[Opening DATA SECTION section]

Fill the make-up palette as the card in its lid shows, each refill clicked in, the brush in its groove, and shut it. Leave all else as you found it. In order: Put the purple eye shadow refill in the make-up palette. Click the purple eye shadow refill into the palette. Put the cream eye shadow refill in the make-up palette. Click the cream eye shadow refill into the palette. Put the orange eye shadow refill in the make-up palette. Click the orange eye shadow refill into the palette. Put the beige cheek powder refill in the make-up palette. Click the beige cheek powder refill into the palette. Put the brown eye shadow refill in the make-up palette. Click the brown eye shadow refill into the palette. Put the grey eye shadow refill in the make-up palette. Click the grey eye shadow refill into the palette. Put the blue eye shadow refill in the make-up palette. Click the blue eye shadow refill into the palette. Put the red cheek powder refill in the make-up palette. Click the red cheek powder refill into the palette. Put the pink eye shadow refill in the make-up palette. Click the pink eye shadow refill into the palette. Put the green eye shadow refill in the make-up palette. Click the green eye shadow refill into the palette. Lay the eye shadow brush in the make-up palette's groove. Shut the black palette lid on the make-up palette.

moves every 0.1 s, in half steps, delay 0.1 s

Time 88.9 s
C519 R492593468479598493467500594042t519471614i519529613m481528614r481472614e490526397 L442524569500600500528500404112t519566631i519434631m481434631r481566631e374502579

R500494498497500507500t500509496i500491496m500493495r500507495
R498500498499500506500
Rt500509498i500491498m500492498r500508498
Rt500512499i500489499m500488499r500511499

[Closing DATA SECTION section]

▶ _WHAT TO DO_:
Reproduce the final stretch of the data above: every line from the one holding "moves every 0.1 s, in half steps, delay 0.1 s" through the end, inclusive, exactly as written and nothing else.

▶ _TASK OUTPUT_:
moves every 0.1 s, in half steps, delay 0.1 s

Time 88.9 s
C519 R492593468479598493467500594042t519471614i519529613m481528614r481472614e490526397 L442524569500600500528500404112t519566631i519434631m481434631r481566631e374502579

R500494498497500507500t500509496i500491496m500493495r500507495
R498500498499500506500
Rt500509498i500491498m500492498r500508498
Rt500512499i500489499m500488499r500511499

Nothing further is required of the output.